Transparentalité
La transparentalité est un type familial dans lequel au moins un des parents est transgenre.
DĂ©finition
Elisabetta Ruspini définit la transparentalité comme une « situation familiale où l’un ou l’autre des parents a réalisé ou est en train de réaliser la transition d’un sexe vers un autre »[1] - [2]. Laurence Hérault la définit à partir des « familles où l’un des parents au moins est une personne transgenre »[3].

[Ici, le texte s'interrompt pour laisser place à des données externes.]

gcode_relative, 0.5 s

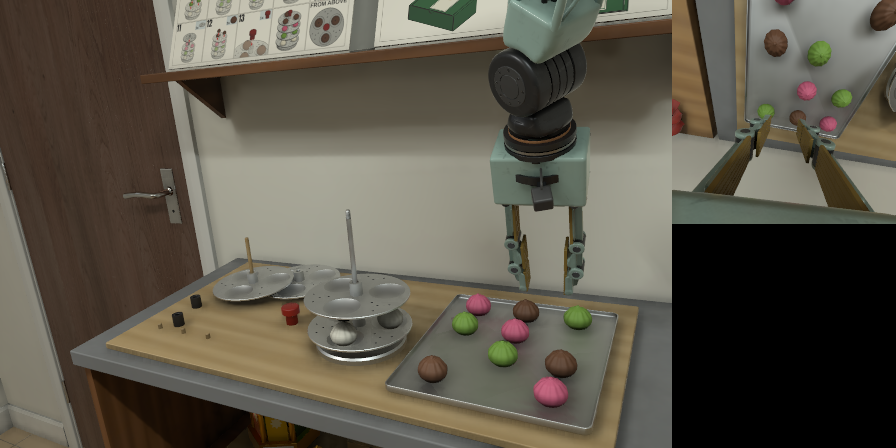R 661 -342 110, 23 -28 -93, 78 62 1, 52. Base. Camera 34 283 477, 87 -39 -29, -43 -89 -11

C’est un terme encore marginal donc très peu de recherche sont faites sur ce sujet. Pour beaucoup de personne trans, la parentalité est un gros enjeu, selon une étude 49% des participants trans sont parent avant la transition et 14% souhaite le devenir après[2].
Enjeux
Les enjeux portent sur l'éducation, la procréation et la structure hétéronormative de la famille[4].
L’étude réalisée par Petra de Sutter en 2014 auprès de personnes trans démontre que la situation de transparentalité n’influence pas négativement le développement d’un enfant. Il n’y a aucune constatation de trouble au niveau du développement sexuel ou de l’identité de genre des enfants issues de ces familles[2]. Les enfants ont la capacité de comprendre la transition vécue par leur parent et de s’ajuster à ce changement puisqu’ils sont curieux et ouverts d’esprit. Dans plusieurs cas, les parents sont réticents à partager leur nouvelle identité à leurs enfants par peur de les perturber mais il arrive que les jeunes provoquent des situations où le parent peut s’affirmer librement et où une discussion peut se produire avec l’enfant comme dans le cas de la fille de Maryse une participante à l’enquête de Alain Giami, qui avait demandé à Maryse de lui montrer son apparence féminine alors qu’elle prenait une présentation physique masculine devant sa fille suite à un accord avec son ex-femme[3]. Le gouvernement du Canada reconnait officiellement la transparentalité sur son site officiel[5]. Ce faisant, on reconnait cette réalité ce qui aide les membres de la communauté trans qui souhaitent devenir parent ou qui le sont déjà en leur offrant une plateforme pour parler de leur réalité. Ce mot sert aussi à faire reconnaitre les droits des personnes trans et combat la discrimination envers les parents trans basée sur le préjugé que la transparentalité affecte le développement de l’enfant[6].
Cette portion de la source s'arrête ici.